On Wed, May 07, 2025 at 08:40:36AM +0200, Viktor Malik wrote:
> When a kfunc takes a const pointer as an argument, the verifier should
> not check that the memory can be accessed for writing as that may lead
> to rejecting safe programs. Extend the verifier to detect such arguments
> and skip the write access check for them.
> 
> The use-case for this change is passing string literals (i.e. read-only
> maps) to read-only string kfuncs.
> 
> Signed-off-by: Viktor Malik <vmalik@redhat.com>
> ---
>  include/linux/btf.h   |  5 +++++
>  kernel/bpf/verifier.c | 10 ++++++----
>  2 files changed, 11 insertions(+), 4 deletions(-)
> 
> diff --git a/include/linux/btf.h b/include/linux/btf.h
> index ebc0c0c9b944..5cb06c65d91f 100644
> --- a/include/linux/btf.h
> +++ b/include/linux/btf.h
> @@ -391,6 +391,11 @@ static inline bool btf_type_is_type_tag(const struct btf_type *t)
>  	return BTF_INFO_KIND(t->info) == BTF_KIND_TYPE_TAG;
>  }
>  
> +static inline bool btf_type_is_const(const struct btf_type *t)
> +{
> +	return BTF_INFO_KIND(t->info) == BTF_KIND_CONST;
> +}

I've seen btf_type_is_* related helpers lean on btf_kind() instead
here, which ultimately just wraps BTF_INFO_KIND() macro.

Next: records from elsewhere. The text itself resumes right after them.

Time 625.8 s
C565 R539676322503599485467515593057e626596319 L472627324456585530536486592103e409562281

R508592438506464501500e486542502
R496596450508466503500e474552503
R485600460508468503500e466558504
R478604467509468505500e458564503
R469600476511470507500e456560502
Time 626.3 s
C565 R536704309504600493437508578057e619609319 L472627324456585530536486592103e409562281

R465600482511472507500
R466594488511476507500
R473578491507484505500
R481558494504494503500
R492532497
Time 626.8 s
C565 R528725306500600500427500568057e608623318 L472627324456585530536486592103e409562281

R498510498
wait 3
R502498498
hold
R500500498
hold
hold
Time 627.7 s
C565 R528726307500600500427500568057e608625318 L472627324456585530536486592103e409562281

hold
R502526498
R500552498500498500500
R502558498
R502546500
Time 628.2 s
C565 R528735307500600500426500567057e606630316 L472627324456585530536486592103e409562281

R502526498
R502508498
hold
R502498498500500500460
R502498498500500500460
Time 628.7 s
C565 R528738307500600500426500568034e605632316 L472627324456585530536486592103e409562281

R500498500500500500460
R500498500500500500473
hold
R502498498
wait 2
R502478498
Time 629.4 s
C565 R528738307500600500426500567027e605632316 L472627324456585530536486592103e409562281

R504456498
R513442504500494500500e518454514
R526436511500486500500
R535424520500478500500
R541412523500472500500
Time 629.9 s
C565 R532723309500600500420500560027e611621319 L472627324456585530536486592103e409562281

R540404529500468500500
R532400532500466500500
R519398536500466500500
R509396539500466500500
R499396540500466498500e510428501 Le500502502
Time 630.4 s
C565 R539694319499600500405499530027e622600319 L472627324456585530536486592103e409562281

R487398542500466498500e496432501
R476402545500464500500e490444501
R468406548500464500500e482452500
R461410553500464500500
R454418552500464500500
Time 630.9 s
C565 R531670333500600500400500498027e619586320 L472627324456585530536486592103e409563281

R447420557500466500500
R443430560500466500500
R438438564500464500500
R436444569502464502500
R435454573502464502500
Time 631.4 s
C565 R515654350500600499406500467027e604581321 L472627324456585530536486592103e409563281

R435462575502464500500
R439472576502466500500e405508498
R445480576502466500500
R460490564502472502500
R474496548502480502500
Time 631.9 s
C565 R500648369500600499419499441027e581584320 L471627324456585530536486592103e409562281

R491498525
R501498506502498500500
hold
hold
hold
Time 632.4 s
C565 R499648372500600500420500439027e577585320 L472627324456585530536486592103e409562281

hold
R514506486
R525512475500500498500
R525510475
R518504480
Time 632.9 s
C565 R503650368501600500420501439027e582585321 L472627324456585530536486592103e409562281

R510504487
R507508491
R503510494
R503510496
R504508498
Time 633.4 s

>  /* union is only a special case of struct:
>   * all its offsetof(member) == 0
>   */
> diff --git a/kernel/bpf/verifier.c b/kernel/bpf/verifier.c
> index 54c6953a8b84..e2d74c4d44c1 100644
> --- a/kernel/bpf/verifier.c
> +++ b/kernel/bpf/verifier.c
> @@ -8186,7 +8186,7 @@ static int check_mem_size_reg(struct bpf_verifier_env *env,
>  }
>  
>  static int check_mem_reg(struct bpf_verifier_env *env, struct bpf_reg_state *reg,
> -			 u32 regno, u32 mem_size)
> +			 u32 regno, u32 mem_size, bool read_only)

Maybe s/read_only/write_mem_access?

>  {
>  	bool may_be_null = type_may_be_null(reg->type);
>  	struct bpf_reg_state saved_reg;
> @@ -8205,7 +8205,8 @@ static int check_mem_reg(struct bpf_verifier_env *env, struct bpf_reg_state *reg
>  	}
>  
>  	err = check_helper_mem_access(env, regno, mem_size, BPF_READ, true, NULL);
> -	err = err ?: check_helper_mem_access(env, regno, mem_size, BPF_WRITE, true, NULL);
> +	if (!read_only)
> +		err = err ?: check_helper_mem_access(env, regno, mem_size, BPF_WRITE, true, NULL);

For clarity, I'd completely get rid of the ternary operator usage
here. You can short circuit the call to check_helper_mem_access() w/
BPF_WRITE by simply checking the error code value from the preceding
call to check_helper_mem_access() w/ BPF_READ in the branch condition
i.e.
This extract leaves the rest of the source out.